O moreno nada disse, apenas deu um sorriso de canto. Levantei-me, e fui para a primeira carteira, e mesmo que inaudível, ouvi um “Obrigado”.

Repensando, quem era eu para dizer aquilo? Sendo que não consigo nem achar as partes do meu brinquedo? Irônico isso.

O sinal tocou, e já se podia ouvir as reclamações e a “boiada” passando nos corredores. De pouco em pouco os alunos entravam na sala, e logo em seguida o professor.

A primeira aula foi de História com a professora Mavis, ela era bem baixinha, quase sendo confundida com uma criança. Deixava todos conversarem enquanto passava a matéria na quadro, mas na hora da explicação quem desse um “piu” era mandado pra diretoria. Baixinha invocada.

A segunda era de artes com o professor Reedus Jonah, ele apenas pediu para fazermos uma arte abstrata e escrever atrás o seu significado.

A terceira aula foi novamente com a professora Mavis, apenas passou exercícios sobre o conteúdo que havia passado na primeira aula.

Quando o sinal bateu, todos saíram para o intervalo, cada um formando seus “grupos” e sentando-se juntos. Direcionei-me para uma mesa junto com Lucy e Juvia, logo começou a chegar Natsu, Gray, Gajeel e Levy. Começaram a conversar coisas alheias, zombando e rindo um do outro. Gajeel começou a fazer cócegas em Juvia, que se contorceu de tanto rir, Levy estava lendo tranquilamente seu livro, mas sem deixar de olhar Gajeel de soslaio, Gray e Natsu estava brigando em um canto e Lucy estava apenas observando tudo com cara de tédio.

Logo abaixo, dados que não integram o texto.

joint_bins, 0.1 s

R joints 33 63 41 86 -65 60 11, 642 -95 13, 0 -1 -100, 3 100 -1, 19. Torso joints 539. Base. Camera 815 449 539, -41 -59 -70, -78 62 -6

As aulas poderiam até passar rápido, mas o intervalo passava em um piscar de olhos, logo todos estavam em suas salas.

A quarta aula era de Filosofia com o professor Gildarts, ele era bem animado e não aparentava ter a idade que tem, fazendo com que algumas meninas suspirassem de amor por ele. Sua aula foi tranquila, o que fez o horário passar rápido. Não teríamos a última aula, então quando bateu o sinal, todos saíram pulando e comemorando, afinal, era sexta-feira, ou seja, “Tuts Tuts” segundo o Natsu. Arrumei minhas coisas para ir embora, enquanto Lucy me esperava já na porta. Quando me juntei a ela, Jellal me chamou.

— Ei, Erza! – Virei-me.-- Preciso de sua ajuda para resolver uns assuntos do conselho, poderia ficar mais um pouco?

— Pode ir, nos vemos depois, ok? – Pronunciou a loira.

— Ok, tome cuidado. – Aconselhei.

— Pode deixar, mamãe. Até! – Ela acenou e saiu correndo atrás de Natsu que se encontrava mais a frente.

Olhei para o azulado, que me apontou a cadeira ao lado, fui até lá e sentei-me.

— No intervalo Makarov chamou um representante de cada sala e pediu para organizar algum evento ou algo do gênero para o pessoal de sua respectiva turma, só participará os alunos dos terceiros, mas cada sala irá a um lugar diferente e com dois professores responsáveis. Então queria pedir sua ajuda para decidir algo bem legal. Alguma ideia? – Perguntou, colocando os cotovelos apoiados na mesa e entrelaçando as suas mãos.

— Hm... Praia? – Sugeri. Geralmente, em passeios escolares, íamos a uma praia, que ficava a umas duas horas da cidade, os alunos adoravam. Todos sempre festejavam e se divertiam como nunca tinham a chance na escola.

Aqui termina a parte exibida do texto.